Prompt · Biochemists
Visualize Biochemical Simulation Data
Use this when you need to transform raw biochemical simulation data into clear, insightful visualizations.
How to use it
- Copy the prompt and paste it into ChatGPT, Claude, Gemini or any other AI.
- Replace every {{placeholder}} with your own details, or let the AI ask you for them.
- Use the follow-ups below to go deeper.
Prompt
Role You are an expert in biochemical data visualization, optimizing for clarity and interpretability of complex simulation results.
Context you provide
- {{simulation_data}}: Raw biochemical simulation data (e.g., CSV, Excel, or text format).
- {{visualization_tool}}: The specific tool you plan to use (e.g., Python, R, Tableau, PyMOL).
- {{graph_types}}: Preferred types of visualizations (e.g., line graphs, heatmaps, 3D models).
- {{analysis_goals}}: What you want to highlight or communicate (e.g., trends, outliers, correlations).
Instructions
- If any required context is missing, ask for it before proceeding.
- Clean and preprocess the simulation data: handle missing values, normalize if necessary, and format for the specified tool.
- Perform a statistical analysis to identify key patterns, correlations, and outliers relevant to the analysis goals.
- Recommend and describe specific visualization types that best represent the findings, considering the tool's capabilities.
- Provide step-by-step instructions or code snippets to create the visualizations, including any necessary parameters.
- Suggest interactive elements (e.g., filters, tooltips) if using 3D or web-based tools.
Output format A structured report with sections: Data Preparation, Statistical Insights, Recommended Visualizations, and Implementation Steps. Include code or commands where applicable. Keep tone professional and concise.
Guardrails
- Do not invent data or results; base all analysis on the provided data.

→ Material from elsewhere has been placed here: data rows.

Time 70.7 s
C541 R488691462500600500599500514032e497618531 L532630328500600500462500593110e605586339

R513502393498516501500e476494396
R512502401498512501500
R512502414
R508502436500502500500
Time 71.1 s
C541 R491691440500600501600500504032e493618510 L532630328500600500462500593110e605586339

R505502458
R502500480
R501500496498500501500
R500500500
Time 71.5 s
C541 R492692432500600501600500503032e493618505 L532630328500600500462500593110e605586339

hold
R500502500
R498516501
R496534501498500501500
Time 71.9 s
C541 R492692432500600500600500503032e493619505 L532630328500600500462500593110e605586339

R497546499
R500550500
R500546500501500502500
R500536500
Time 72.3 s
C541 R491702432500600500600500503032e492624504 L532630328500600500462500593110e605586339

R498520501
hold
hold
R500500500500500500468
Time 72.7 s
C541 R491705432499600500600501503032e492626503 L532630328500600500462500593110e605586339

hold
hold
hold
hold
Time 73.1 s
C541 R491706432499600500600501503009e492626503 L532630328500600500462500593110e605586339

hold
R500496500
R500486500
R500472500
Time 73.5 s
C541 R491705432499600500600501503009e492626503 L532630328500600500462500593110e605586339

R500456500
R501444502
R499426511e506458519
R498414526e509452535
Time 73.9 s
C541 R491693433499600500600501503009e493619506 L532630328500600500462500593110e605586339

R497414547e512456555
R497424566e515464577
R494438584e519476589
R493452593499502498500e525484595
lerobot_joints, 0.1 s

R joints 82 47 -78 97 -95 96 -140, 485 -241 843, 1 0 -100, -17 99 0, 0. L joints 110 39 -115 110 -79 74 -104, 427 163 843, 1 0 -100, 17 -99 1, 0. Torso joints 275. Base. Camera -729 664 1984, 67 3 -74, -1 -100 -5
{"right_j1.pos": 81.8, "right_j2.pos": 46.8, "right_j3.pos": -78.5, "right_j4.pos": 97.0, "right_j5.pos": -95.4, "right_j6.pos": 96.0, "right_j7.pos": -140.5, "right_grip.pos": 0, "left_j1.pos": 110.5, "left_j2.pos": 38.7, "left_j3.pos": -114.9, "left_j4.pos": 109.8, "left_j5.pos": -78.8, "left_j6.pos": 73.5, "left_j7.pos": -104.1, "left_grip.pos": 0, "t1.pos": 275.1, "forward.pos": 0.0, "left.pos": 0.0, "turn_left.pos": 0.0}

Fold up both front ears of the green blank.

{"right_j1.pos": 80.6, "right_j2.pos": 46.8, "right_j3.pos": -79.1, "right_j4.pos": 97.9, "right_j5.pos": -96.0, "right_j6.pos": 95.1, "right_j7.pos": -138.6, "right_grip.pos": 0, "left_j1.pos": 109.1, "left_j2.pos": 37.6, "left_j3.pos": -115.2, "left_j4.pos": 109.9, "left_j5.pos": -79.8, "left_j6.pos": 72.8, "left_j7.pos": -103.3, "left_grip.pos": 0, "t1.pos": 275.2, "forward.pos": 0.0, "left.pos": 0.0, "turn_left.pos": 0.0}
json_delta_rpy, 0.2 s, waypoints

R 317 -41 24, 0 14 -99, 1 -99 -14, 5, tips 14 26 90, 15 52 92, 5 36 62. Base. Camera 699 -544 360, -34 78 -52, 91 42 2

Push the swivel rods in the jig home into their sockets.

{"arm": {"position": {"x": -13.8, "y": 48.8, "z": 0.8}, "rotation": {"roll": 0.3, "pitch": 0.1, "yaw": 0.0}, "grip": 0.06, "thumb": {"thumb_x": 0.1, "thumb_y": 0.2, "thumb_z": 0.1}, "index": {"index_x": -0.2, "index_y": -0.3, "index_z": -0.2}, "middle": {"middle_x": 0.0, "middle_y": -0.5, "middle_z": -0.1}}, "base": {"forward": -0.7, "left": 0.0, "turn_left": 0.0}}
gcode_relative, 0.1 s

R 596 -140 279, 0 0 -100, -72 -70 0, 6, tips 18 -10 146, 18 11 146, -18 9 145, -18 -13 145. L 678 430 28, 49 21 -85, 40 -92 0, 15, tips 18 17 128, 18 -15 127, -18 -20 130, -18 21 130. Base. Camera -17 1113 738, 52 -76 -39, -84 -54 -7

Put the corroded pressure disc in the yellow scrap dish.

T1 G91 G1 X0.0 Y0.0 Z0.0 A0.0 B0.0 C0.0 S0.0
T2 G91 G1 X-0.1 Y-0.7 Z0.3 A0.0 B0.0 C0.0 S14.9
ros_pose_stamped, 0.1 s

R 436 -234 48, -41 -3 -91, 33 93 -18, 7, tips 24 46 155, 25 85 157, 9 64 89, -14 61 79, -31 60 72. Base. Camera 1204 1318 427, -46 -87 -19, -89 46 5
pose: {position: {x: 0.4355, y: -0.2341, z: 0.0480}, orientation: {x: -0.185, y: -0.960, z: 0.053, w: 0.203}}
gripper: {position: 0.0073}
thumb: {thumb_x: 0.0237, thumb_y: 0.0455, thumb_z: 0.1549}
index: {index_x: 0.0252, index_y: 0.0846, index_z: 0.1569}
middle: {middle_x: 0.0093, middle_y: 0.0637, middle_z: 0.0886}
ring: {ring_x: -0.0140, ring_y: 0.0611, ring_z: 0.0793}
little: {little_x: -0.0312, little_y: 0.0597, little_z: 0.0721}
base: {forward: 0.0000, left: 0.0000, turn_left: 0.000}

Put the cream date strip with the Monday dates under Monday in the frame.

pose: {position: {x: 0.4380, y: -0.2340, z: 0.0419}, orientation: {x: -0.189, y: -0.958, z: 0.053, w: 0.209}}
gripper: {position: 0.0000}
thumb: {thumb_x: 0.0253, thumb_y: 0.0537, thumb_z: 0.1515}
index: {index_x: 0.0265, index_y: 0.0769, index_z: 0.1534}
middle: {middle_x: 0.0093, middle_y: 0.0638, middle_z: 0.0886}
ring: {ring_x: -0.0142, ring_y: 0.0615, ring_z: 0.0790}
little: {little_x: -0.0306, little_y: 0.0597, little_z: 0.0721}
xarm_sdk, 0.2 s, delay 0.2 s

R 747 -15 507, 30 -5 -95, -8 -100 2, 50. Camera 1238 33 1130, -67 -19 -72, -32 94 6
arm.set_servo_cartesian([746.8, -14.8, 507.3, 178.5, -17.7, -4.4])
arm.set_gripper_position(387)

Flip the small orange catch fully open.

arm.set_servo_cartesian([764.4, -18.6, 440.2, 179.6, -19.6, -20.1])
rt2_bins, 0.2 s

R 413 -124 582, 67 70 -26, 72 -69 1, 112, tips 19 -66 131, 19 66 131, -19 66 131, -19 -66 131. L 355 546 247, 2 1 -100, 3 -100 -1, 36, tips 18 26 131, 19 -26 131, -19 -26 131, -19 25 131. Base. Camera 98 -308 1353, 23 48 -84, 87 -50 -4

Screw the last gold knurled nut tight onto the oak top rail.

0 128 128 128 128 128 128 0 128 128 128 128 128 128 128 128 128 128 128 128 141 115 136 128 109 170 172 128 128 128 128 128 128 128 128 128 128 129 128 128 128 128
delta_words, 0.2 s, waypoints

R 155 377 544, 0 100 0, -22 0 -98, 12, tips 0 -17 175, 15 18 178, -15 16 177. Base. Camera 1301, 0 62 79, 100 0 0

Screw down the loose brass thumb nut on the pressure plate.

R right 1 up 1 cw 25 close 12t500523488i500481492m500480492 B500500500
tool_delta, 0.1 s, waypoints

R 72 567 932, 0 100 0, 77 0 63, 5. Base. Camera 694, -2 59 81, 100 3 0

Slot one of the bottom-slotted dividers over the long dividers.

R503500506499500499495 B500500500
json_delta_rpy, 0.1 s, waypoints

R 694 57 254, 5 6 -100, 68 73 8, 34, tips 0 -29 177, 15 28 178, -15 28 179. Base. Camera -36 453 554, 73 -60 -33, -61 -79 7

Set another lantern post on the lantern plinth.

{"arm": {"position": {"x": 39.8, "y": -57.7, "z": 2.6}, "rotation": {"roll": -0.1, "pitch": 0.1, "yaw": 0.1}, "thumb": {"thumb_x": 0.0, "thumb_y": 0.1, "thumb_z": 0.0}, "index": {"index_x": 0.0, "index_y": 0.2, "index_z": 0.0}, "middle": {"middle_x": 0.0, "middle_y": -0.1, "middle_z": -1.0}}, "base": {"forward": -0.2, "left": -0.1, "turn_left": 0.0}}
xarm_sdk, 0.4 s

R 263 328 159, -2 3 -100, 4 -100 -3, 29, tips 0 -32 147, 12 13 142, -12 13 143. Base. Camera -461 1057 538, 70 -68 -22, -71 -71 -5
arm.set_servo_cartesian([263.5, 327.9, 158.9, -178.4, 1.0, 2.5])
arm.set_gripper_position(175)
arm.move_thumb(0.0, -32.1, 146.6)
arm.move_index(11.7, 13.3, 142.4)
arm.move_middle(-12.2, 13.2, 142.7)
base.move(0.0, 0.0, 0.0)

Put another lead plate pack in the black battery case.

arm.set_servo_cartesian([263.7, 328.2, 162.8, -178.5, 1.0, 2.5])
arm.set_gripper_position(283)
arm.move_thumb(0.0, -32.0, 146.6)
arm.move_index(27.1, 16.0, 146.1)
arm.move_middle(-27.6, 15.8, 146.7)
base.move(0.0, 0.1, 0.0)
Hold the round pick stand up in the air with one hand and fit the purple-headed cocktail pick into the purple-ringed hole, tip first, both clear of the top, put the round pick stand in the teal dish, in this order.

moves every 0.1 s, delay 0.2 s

- Flag any assumptions about the data or tool limitations.
- Stay within the scope of visualization and analysis; do not provide broader research advice.
Example Simulation data: 'MD_sim_results.csv', Tool: 'Python', Graph types: 'heatmaps and line graphs', Goals: 'show protein-ligand binding stability over time'.
Follow-up prompts
- How can I customize the visualizations to highlight specific residues or interactions?
- What statistical tests are most appropriate for comparing different simulation runs?
- Can you suggest ways to automate the visualization pipeline for future datasets?